Copy & paste from the cuDNN 5.1 user guide:

However, bit-wise reproducibility is not guaranteed across versions, as the implementation of a given routine may change. With the current release, the following routines do not guarantee reproducibility because they use atomic operations:
‣ cudnnConvolutionBackwardFilter when CUDNN_CONVOLUTION_BWD_FILTER_ALGO_0 or CUDNN_CONVOLUTION_BWD_FILTER_ALGO_3 is used
‣ cudnnConvolutionBackwardData when CUDNN_CONVOLUTION_BWD_DATA_ALGO_0 is used
‣ cudnnPoolingBackward when CUDNN_POOLING_MAX is used
‣ cudnnSpatialTfSamplerBackward

So, for instance, for training, using cudnn.SpatialMaxPooling() and setting cudnn.deterministic = true is impossible.

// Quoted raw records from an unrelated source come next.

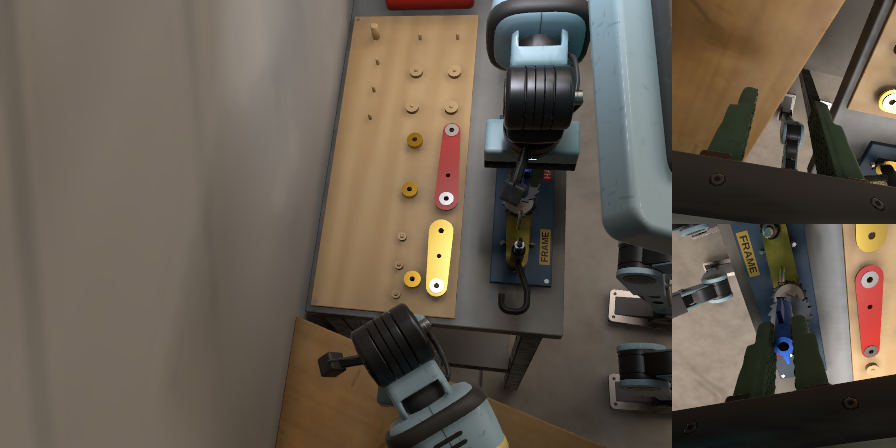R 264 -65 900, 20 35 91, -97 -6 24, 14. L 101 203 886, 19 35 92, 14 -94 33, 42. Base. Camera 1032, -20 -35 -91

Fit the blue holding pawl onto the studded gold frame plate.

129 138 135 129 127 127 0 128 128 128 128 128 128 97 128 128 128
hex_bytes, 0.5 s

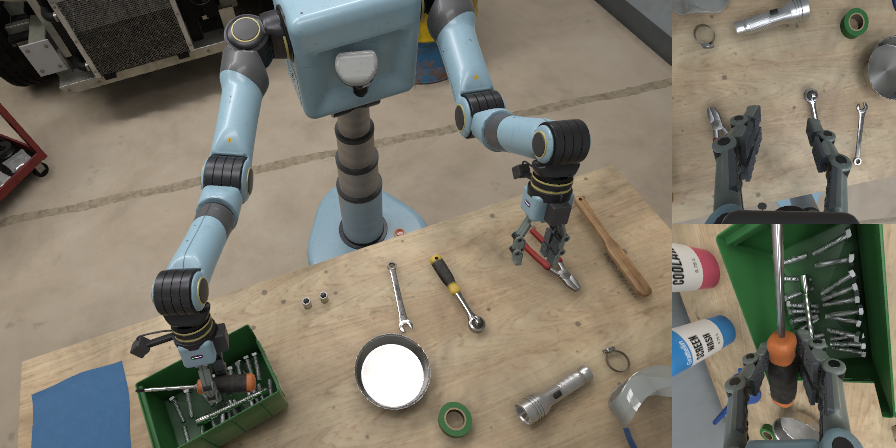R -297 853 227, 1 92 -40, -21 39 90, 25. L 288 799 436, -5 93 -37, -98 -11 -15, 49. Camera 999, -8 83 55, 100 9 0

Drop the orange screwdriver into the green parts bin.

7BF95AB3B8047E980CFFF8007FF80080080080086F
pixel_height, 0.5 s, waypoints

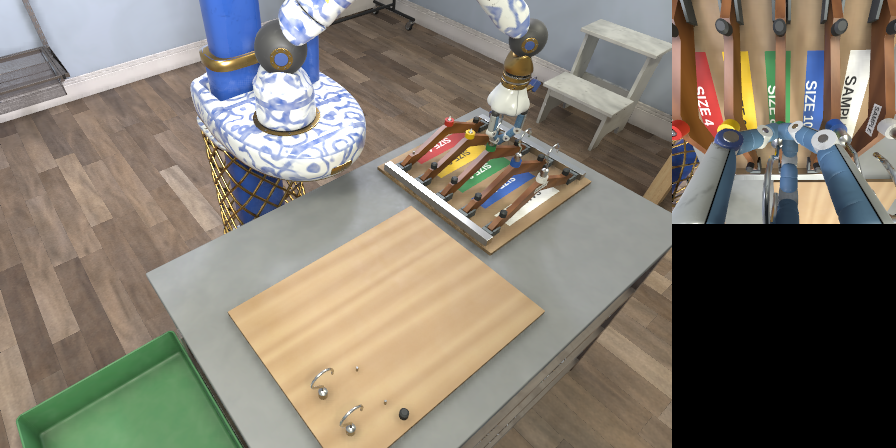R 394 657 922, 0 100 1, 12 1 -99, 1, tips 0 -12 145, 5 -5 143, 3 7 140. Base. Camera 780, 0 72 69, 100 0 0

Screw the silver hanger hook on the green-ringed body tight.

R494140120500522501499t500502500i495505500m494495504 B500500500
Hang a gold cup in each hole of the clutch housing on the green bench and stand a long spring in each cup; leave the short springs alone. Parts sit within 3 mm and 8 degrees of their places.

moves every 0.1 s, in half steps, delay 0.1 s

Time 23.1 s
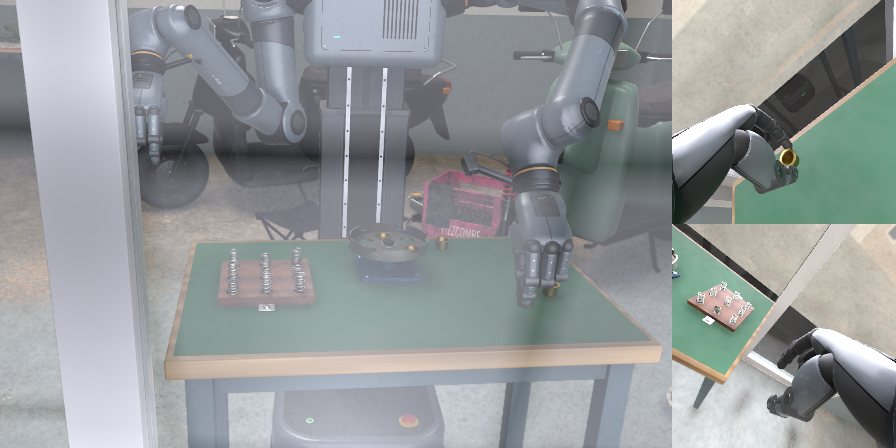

szagoruyko commented 8 years ago

@jpuigcerver that's why I mentioned that we'd have to fall back to THNN or assert in MaxPooling. I think determinism within one version is good enough to have already.

ngimel commented 8 years ago

@jpuigcerver Just to be clear, MaxPooling is nondeterministic only when pooling stride is less than pooling window.